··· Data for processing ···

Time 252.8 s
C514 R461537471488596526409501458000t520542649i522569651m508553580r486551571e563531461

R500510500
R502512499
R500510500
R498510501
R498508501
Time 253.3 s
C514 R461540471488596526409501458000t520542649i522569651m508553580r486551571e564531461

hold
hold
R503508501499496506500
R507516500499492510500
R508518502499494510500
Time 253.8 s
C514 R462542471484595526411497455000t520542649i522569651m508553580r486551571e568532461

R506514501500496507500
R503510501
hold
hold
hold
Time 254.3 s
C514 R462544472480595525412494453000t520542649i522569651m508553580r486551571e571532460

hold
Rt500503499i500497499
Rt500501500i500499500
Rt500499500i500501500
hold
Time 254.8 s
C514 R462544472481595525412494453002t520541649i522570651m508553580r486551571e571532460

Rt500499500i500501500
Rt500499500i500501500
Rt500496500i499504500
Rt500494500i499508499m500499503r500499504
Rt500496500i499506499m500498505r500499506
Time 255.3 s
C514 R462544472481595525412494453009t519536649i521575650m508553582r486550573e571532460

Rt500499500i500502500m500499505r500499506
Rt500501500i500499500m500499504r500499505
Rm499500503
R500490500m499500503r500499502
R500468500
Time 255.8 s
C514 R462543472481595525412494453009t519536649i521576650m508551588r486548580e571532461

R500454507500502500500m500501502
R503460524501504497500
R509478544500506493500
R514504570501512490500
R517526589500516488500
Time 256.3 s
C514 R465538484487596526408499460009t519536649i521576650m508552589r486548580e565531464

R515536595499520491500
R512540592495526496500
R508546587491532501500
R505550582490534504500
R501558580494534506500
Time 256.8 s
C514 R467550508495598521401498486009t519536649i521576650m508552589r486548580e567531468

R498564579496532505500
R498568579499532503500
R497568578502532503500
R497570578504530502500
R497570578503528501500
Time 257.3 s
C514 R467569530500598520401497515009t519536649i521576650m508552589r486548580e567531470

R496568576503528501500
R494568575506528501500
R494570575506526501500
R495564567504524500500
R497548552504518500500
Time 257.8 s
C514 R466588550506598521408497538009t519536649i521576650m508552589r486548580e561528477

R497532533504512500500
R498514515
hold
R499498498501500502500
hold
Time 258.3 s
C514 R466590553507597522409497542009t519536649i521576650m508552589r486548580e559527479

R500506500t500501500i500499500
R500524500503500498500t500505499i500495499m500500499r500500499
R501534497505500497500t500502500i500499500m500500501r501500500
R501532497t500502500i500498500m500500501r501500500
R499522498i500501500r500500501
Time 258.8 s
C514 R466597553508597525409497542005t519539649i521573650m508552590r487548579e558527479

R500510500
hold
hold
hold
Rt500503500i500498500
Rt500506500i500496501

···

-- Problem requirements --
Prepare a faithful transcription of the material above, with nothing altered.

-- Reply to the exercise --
Time 252.8 s
C514 R461537471488596526409501458000t520542649i522569651m508553580r486551571e563531461

R500510500
R502512499
R500510500
R498510501
R498508501
Time 253.3 s
C514 R461540471488596526409501458000t520542649i522569651m508553580r486551571e564531461

hold
hold
R503508501499496506500
R507516500499492510500
R508518502499494510500
Time 253.8 s
C514 R462542471484595526411497455000t520542649i522569651m508553580r486551571e568532461

R506514501500496507500
R503510501
hold
hold
hold
Time 254.3 s
C514 R462544472480595525412494453000t520542649i522569651m508553580r486551571e571532460

hold
Rt500503499i500497499
Rt500501500i500499500
Rt500499500i500501500
hold
Time 254.8 s
C514 R462544472481595525412494453002t520541649i522570651m508553580r486551571e571532460

Rt500499500i500501500
Rt500499500i500501500
Rt500496500i499504500
Rt500494500i499508499m500499503r500499504
Rt500496500i499506499m500498505r500499506
Time 255.3 s
C514 R462544472481595525412494453009t519536649i521575650m508553582r486550573e571532460

Rt500499500i500502500m500499505r500499506
Rt500501500i500499500m500499504r500499505
Rm499500503
R500490500m499500503r500499502
R500468500
Time 255.8 s
C514 R462543472481595525412494453009t519536649i521576650m508551588r486548580e571532461

R500454507500502500500m500501502
R503460524501504497500
R509478544500506493500
R514504570501512490500
R517526589500516488500
Time 256.3 s
C514 R465538484487596526408499460009t519536649i521576650m508552589r486548580e565531464

R515536595499520491500
R512540592495526496500
R508546587491532501500
R505550582490534504500
R501558580494534506500
Time 256.8 s
C514 R467550508495598521401498486009t519536649i521576650m508552589r486548580e567531468

R498564579496532505500
R498568579499532503500
R497568578502532503500
R497570578504530502500
R497570578503528501500
Time 257.3 s
C514 R467569530500598520401497515009t519536649i521576650m508552589r486548580e567531470

R496568576503528501500
R494568575506528501500
R494570575506526501500
R495564567504524500500
R497548552504518500500
Time 257.8 s
C514 R466588550506598521408497538009t519536649i521576650m508552589r486548580e561528477

R497532533504512500500
R498514515
hold
R499498498501500502500
hold
Time 258.3 s
C514 R466590553507597522409497542009t519536649i521576650m508552589r486548580e559527479

R500506500t500501500i500499500
R500524500503500498500t500505499i500495499m500500499r500500499
R501534497505500497500t500502500i500499500m500500501r501500500
R501532497t500502500i500498500m500500501r501500500
R499522498i500501500r500500501
Time 258.8 s
C514 R466597553508597525409497542005t519539649i521573650m508552590r487548579e558527479

R500510500
hold
hold
hold
Rt500503500i500498500
Rt500506500i500496501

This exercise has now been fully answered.